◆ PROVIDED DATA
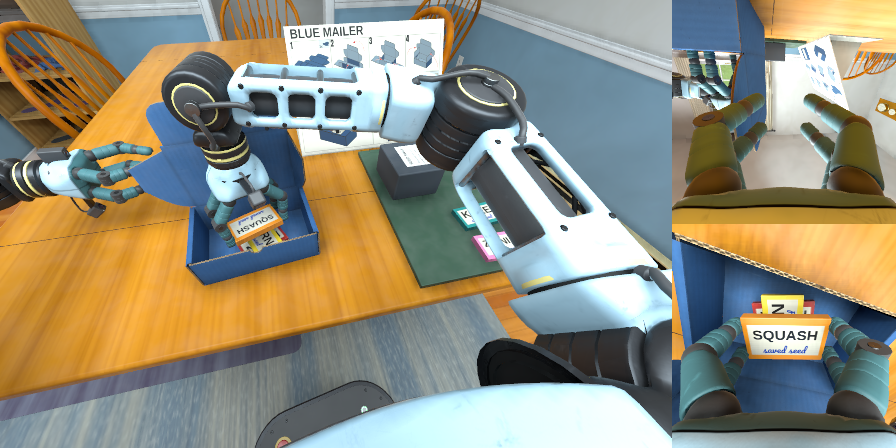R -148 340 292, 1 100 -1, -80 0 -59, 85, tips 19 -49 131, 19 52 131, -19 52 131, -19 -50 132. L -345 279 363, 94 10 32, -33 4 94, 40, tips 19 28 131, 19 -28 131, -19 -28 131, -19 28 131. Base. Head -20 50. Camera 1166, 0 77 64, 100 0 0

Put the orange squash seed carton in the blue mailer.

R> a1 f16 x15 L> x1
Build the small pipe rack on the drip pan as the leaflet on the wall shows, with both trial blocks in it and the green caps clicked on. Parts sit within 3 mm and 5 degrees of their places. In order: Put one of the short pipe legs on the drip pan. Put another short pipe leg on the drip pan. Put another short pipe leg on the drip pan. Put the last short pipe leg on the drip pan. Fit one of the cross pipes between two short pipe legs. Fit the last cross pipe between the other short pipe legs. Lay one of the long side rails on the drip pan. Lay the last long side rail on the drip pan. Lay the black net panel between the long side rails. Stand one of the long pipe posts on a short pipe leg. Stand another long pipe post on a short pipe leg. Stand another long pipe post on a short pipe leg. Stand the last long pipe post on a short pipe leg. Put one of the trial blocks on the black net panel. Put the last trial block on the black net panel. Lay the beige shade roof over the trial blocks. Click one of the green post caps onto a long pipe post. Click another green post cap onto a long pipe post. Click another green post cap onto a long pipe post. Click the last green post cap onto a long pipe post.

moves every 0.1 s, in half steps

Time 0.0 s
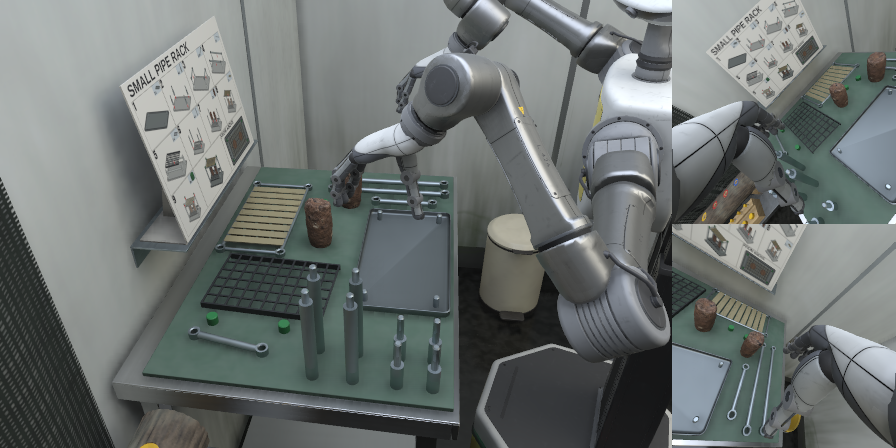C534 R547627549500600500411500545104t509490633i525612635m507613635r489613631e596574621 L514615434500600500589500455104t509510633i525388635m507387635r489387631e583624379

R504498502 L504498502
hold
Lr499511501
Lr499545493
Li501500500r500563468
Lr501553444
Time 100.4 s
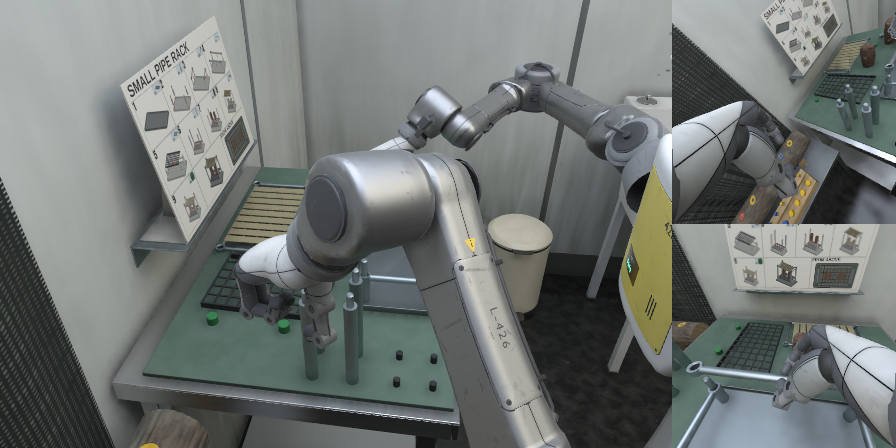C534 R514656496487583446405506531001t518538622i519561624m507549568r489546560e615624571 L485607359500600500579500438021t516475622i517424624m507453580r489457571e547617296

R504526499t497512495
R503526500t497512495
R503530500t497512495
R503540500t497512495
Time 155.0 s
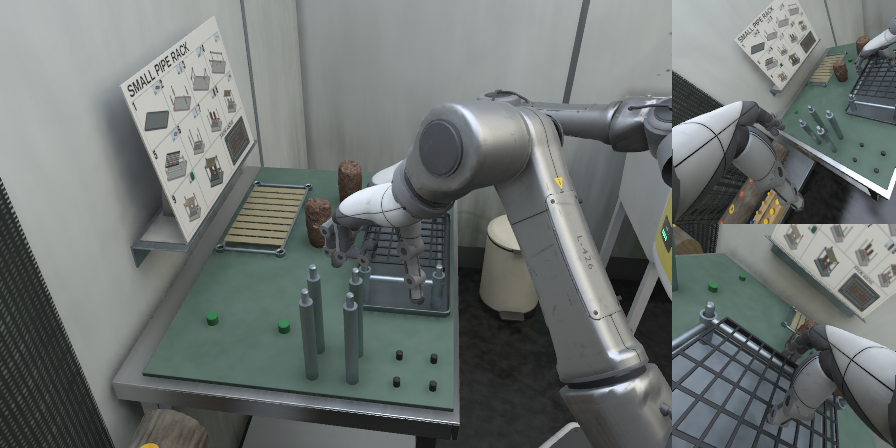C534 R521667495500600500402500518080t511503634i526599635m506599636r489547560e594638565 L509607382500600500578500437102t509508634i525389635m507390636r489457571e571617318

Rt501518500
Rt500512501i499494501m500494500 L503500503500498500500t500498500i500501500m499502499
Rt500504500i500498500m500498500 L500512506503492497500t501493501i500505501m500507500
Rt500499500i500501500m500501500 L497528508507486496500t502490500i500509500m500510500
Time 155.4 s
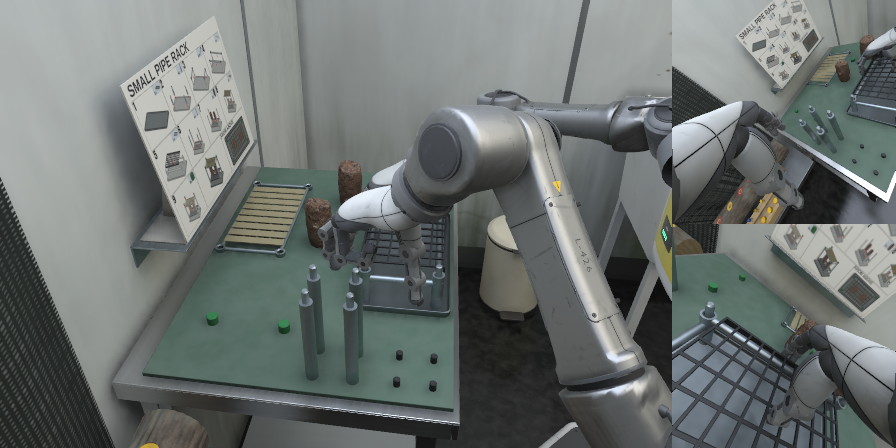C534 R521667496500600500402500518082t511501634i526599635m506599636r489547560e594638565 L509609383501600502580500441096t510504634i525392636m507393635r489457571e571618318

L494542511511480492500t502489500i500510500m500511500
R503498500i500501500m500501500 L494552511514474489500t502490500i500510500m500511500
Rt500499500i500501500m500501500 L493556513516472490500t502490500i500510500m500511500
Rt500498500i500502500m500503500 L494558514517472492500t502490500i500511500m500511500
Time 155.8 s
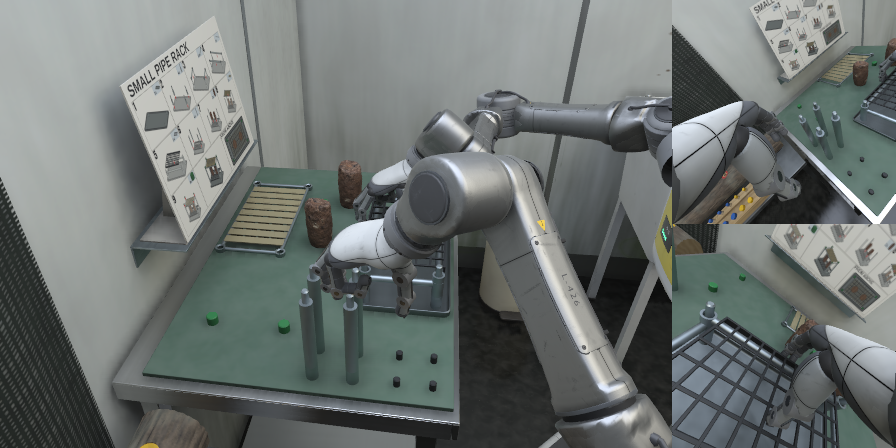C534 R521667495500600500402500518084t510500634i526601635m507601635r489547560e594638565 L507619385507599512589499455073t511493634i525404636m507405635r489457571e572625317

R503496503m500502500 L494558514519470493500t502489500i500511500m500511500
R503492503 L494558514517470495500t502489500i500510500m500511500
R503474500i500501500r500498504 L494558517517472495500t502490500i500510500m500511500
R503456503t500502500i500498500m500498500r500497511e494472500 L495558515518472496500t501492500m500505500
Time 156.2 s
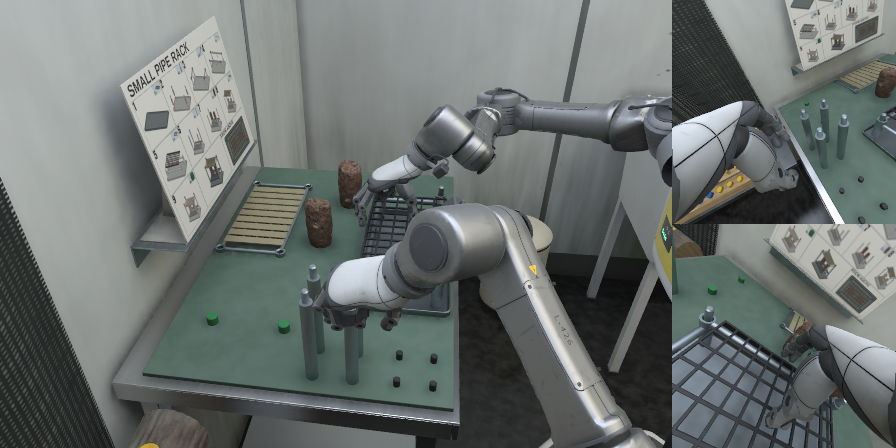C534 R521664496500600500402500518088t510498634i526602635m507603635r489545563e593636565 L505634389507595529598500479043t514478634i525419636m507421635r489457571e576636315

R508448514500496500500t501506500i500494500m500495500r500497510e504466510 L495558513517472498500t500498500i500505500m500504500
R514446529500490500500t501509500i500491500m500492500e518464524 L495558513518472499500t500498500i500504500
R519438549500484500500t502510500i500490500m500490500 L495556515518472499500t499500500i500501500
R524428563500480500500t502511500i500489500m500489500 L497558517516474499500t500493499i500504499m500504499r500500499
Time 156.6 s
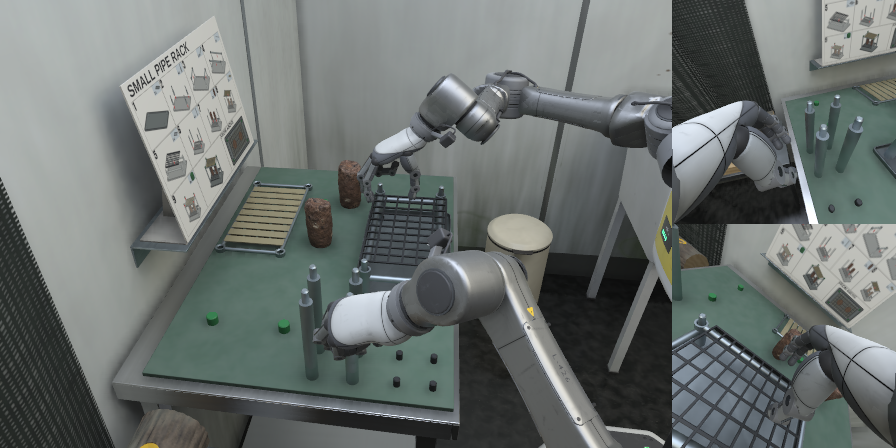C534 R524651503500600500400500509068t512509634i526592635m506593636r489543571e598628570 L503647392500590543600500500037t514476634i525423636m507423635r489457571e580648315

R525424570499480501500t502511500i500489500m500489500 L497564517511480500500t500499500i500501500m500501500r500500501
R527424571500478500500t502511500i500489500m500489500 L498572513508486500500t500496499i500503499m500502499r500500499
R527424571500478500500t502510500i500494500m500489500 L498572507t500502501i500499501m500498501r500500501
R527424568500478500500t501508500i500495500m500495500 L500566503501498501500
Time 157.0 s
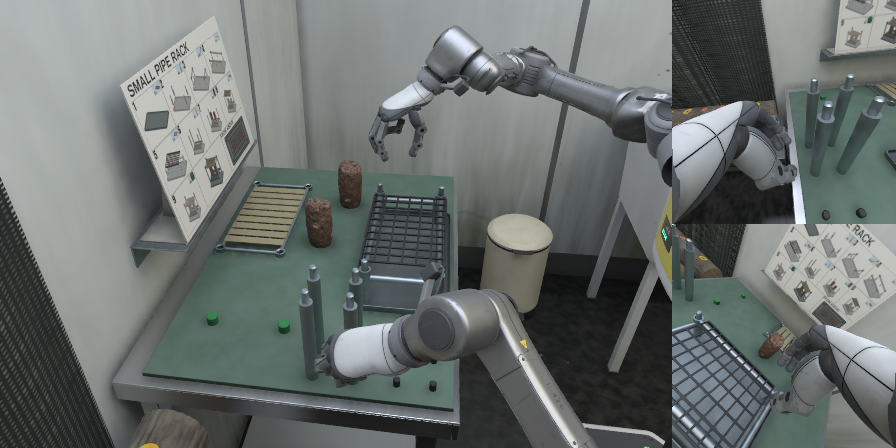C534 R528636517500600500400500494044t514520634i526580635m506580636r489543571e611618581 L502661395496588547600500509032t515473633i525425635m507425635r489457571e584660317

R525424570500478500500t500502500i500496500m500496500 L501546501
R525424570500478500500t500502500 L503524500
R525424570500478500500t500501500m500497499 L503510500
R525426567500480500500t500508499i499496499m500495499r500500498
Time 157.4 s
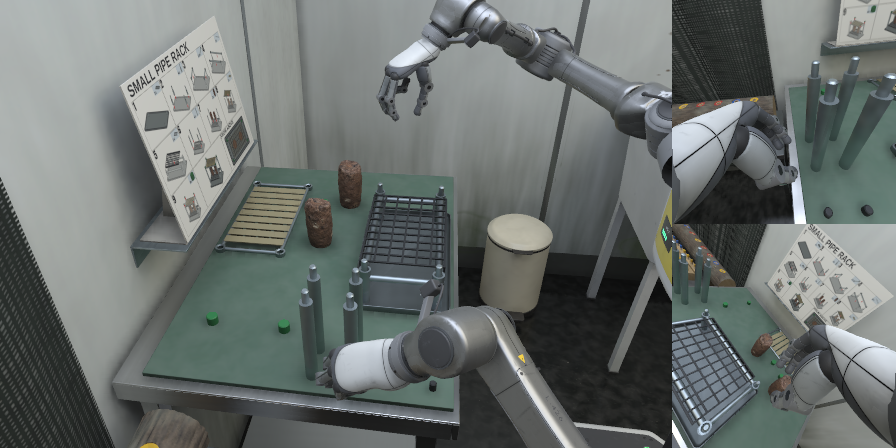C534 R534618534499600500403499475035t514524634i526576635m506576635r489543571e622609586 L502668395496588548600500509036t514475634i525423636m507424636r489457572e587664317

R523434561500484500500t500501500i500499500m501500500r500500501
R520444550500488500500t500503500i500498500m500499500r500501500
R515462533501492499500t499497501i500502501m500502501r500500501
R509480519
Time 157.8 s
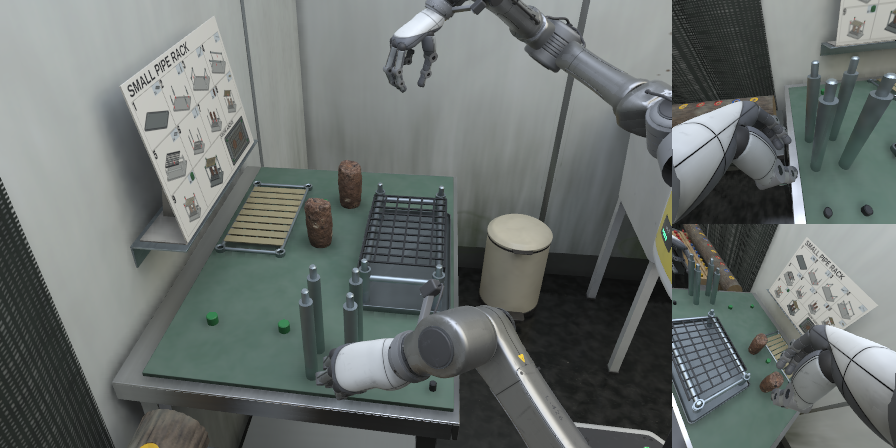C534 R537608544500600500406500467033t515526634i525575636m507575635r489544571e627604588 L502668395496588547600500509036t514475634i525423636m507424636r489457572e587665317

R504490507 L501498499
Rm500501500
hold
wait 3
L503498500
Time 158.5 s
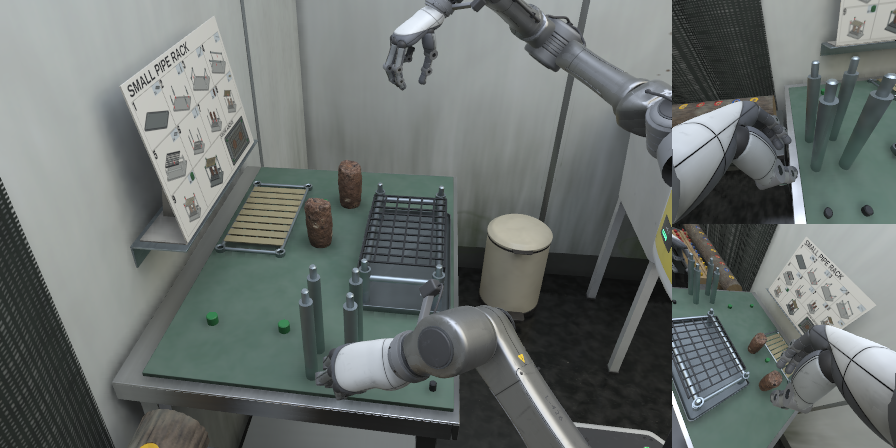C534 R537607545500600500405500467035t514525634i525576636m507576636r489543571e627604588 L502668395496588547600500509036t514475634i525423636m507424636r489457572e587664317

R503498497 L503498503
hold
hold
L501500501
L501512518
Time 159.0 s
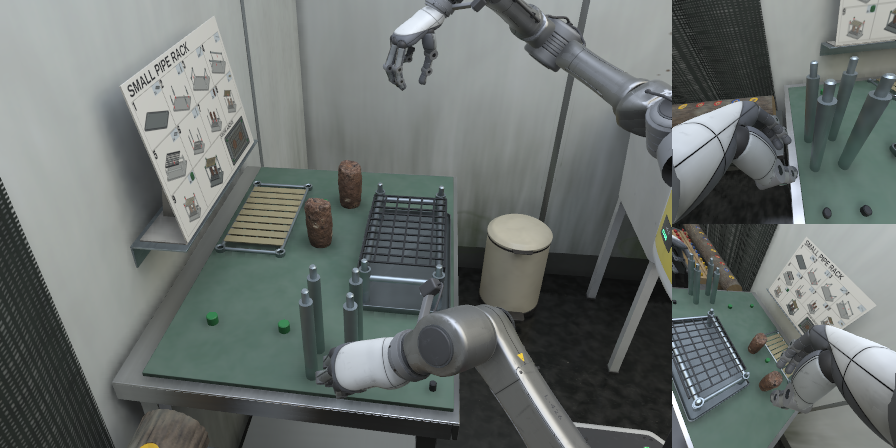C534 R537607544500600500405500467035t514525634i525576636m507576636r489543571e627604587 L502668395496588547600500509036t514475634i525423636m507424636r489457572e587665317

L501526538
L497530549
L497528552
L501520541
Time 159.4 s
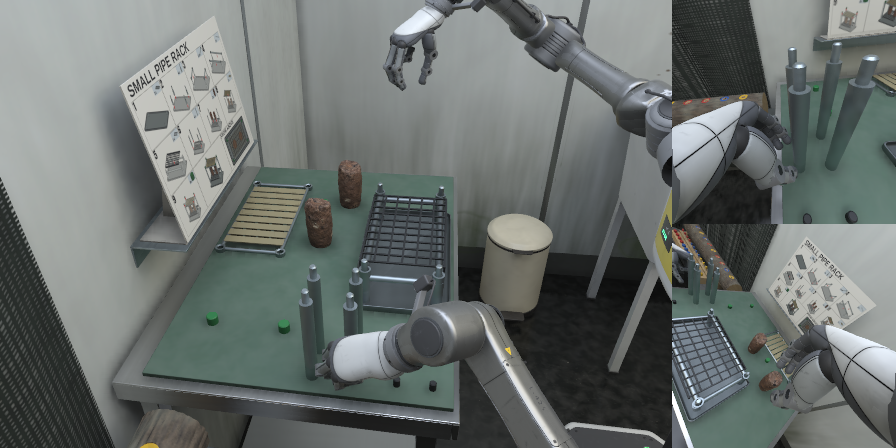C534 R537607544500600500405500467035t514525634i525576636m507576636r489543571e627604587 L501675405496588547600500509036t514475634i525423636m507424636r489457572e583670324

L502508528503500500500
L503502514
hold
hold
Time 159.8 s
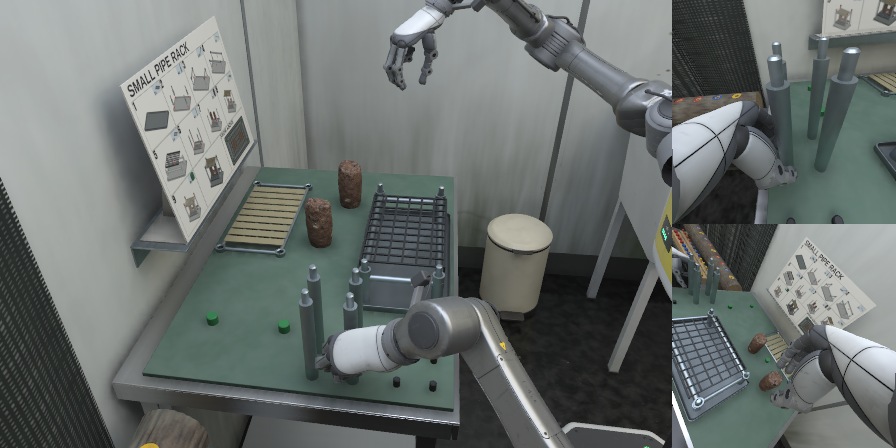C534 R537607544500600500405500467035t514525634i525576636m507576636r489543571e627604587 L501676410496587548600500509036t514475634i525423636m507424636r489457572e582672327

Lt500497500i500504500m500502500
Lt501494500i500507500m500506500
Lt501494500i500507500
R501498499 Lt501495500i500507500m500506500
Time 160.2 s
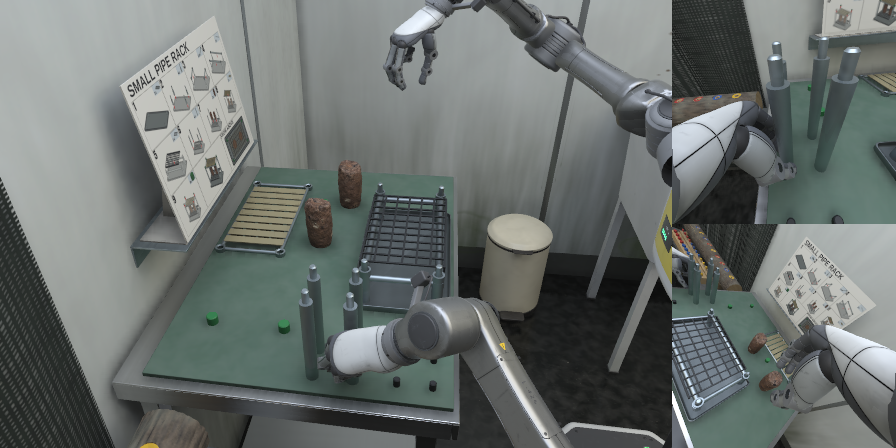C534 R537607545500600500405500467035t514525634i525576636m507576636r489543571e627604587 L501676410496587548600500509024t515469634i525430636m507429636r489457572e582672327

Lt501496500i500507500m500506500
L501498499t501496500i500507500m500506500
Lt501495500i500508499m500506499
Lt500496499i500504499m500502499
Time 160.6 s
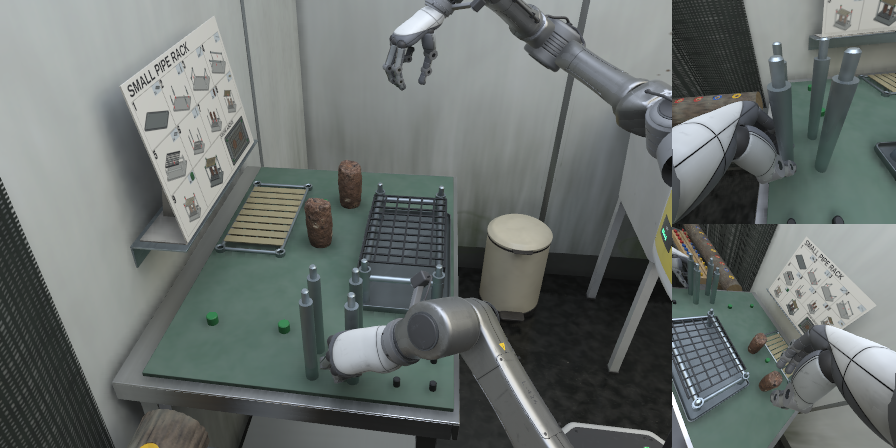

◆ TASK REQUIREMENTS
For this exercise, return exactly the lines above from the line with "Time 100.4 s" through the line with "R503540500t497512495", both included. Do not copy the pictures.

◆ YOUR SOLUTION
Time 100.4 s
C534 R514656496487583446405506531001t518538622i519561624m507549568r489546560e615624571 L485607359500600500579500438021t516475622i517424624m507453580r489457571e547617296

R504526499t497512495
R503526500t497512495
R503530500t497512495
R503540500t497512495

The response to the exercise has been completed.